Although LLMs can be used independently to assess outputs, we strongly recommend using them in comparison mode - evaluating actual outputs against expected ones - to improve reliability and reduce ambiguity. Regardless of method, all LLM-based evaluations should be validated against real-world data and expert feedback to ensure robustness and trustworthiness.
Domain expert evaluation
Engaging domain experts to assess AI output remains one of the most reliable methods for evaluating quality, especially in high-stakes or specialized contexts. Experts can provide nuanced judgments on correctness, relevance, and usefulness that automated methods may miss. However, this approach is inherently limited in scalability, repeatability, and cost-efficiency. It is also susceptible to human biases - such as cultural context, subjective interpretation, and inconsistency across reviewers—which must be accounted for when interpreting results.
Similarity techniques
Similarity techniques offer a scalable alternative by comparing AI-generated outputs against reference data using quantitative metrics. These methods assess how closely the system’s output aligns with expected results, using measures such as exact match, lexical overlap, and semantic similarity. While less nuanced than expert review, similarity metrics are useful for benchmarking performance across large datasets and can be automated for continuous evaluation. They are particularly effective when ground truth data is well-defined and structured.
Coverage evaluation in Agentic AI Systems
A foundational metric in any evaluation framework is coverage - ensuring that all items defined in the evaluation plan are adequately tested.

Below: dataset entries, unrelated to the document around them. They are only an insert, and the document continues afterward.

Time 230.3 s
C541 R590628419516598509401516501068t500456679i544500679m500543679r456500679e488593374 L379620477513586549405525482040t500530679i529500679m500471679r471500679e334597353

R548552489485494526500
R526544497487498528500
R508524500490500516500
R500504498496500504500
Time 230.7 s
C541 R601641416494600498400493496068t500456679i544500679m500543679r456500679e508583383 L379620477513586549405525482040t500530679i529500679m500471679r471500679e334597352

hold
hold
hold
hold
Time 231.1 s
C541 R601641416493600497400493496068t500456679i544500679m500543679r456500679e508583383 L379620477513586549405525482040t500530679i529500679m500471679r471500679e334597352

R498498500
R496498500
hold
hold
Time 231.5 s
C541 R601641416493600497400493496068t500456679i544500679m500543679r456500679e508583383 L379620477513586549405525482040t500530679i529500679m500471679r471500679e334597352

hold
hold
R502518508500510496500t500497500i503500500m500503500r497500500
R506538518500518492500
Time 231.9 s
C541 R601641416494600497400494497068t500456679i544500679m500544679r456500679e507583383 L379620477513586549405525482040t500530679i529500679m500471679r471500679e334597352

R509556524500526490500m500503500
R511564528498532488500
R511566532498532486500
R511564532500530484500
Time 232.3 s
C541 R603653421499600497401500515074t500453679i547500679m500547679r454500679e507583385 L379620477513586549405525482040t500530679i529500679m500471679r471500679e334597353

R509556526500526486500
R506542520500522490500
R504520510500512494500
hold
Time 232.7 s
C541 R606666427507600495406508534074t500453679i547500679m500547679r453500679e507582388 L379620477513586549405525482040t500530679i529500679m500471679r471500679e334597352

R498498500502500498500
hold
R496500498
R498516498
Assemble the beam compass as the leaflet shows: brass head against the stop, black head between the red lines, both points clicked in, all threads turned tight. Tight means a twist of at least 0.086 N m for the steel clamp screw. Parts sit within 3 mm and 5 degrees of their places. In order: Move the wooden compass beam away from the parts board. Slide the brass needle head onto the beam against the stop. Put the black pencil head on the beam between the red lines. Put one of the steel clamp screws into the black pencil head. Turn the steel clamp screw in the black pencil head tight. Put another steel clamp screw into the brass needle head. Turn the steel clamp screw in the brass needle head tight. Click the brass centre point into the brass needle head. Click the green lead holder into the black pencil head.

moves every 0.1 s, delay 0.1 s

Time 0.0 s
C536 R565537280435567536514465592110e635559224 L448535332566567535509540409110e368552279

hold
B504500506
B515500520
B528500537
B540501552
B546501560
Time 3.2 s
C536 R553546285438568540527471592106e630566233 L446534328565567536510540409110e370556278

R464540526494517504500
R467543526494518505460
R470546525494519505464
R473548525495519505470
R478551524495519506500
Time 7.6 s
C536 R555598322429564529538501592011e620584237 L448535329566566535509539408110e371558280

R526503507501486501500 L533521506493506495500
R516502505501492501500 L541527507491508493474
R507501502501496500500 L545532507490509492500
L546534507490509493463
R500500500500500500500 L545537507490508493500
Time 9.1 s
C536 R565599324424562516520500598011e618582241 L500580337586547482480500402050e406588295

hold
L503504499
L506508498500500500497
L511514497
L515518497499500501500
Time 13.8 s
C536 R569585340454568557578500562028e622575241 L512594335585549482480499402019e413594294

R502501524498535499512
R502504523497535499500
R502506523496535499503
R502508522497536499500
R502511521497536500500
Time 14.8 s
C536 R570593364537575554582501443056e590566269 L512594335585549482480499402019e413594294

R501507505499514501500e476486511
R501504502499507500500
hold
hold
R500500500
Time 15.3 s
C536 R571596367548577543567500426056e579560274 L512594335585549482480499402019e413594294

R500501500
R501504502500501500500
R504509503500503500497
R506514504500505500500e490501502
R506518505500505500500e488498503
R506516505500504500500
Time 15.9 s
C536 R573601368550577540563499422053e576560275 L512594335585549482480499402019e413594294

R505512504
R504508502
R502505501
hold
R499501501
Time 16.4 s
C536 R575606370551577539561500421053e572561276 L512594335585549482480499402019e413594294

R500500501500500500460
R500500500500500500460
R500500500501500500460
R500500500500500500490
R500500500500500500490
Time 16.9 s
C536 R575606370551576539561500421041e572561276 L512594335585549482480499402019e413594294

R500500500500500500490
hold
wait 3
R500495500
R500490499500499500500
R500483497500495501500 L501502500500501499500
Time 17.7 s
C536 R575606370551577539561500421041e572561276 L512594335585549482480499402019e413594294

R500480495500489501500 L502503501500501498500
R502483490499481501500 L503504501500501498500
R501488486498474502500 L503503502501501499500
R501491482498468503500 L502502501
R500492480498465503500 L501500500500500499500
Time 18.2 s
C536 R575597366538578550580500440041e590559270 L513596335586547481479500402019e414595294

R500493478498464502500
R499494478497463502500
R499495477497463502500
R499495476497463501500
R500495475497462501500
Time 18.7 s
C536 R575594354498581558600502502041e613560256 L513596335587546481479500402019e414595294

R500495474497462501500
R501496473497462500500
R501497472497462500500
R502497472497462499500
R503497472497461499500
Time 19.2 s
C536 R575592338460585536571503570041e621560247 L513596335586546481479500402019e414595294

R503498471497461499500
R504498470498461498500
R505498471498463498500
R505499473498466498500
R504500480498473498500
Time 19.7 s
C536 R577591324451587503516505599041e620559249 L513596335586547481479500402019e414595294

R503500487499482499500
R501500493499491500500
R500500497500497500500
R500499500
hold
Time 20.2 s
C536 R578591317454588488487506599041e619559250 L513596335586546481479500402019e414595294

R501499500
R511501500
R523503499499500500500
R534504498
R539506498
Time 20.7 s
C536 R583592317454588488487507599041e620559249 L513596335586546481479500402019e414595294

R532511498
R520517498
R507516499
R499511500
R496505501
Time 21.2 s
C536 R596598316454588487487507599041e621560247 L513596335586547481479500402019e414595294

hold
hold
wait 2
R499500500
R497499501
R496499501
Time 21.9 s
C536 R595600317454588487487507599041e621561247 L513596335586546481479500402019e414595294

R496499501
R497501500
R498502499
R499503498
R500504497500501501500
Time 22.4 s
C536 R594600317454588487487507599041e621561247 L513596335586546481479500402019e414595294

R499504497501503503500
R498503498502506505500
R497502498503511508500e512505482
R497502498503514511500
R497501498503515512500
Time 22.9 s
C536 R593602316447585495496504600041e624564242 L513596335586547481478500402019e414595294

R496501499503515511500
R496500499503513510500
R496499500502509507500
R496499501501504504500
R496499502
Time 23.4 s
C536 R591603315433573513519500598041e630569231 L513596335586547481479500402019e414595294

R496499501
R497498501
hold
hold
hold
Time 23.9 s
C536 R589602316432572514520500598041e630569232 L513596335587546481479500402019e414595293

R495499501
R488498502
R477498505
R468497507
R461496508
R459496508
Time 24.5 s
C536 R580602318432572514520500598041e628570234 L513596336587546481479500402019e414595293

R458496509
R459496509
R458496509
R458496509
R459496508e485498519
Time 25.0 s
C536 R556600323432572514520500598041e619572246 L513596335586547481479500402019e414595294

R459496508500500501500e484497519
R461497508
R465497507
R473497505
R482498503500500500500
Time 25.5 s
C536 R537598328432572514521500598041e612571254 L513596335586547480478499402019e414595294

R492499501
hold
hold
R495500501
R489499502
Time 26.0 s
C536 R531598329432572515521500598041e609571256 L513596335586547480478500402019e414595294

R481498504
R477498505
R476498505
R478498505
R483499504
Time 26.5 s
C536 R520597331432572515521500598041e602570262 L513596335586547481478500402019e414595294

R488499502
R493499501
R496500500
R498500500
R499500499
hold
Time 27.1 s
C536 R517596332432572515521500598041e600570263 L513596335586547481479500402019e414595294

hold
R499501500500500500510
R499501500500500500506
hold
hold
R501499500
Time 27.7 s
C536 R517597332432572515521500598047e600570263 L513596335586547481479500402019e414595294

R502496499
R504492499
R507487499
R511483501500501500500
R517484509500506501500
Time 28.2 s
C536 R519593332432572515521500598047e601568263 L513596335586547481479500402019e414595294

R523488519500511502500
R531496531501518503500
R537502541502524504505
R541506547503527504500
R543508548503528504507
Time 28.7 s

However, simple checklist-style coverage is insufficient, as each item may require nuanced assessment across different dimensions of functionality, safety, and robustness.
To formalize this, we introduce two metrics inspired by software engineering practices:
- Prompt-Coverage: Assesses how well a single prompt invocation addresses both its functional objectives (e.g., “summarize financial risk”) and non-functional constraints (e.g., “avoid speculative language” or “ensure privacy compliance”). This metric should reflect the complexity embedded in the prompt and its alignment with business-critical expectations.
- Agentic-Workflow Coverage: Measures the completeness of evaluation across the logical and operational dependencies within an agentic workflow. This includes interactions between agents, tools, and tasks - analogous to branch coverage in software testing. It ensures that all integration points and edge cases are exercised.
We recommend aiming for the highest possible coverage across evaluation dimensions. Coverage gaps should be prioritized based on their potential risk and business impact, and revisited regularly as prompts and workflows evolve to ensure continued alignment and robustness.
Closing Thoughts
As agentic AI systems become increasingly central to business-critical workflows, evaluation must evolve from a post-hoc activity to a foundational design principle. By adopting an evaluation-first mindset - grounded in structured planning, simulation-based testing, and comprehensive coverage - you not only mitigate risk but also unlock the full strategic value of your AI solution. Whether you're building internal tools or customer-facing products, a robust evaluation framework ensures your system is trustworthy, aligned with business goals, and differentiated from generic models.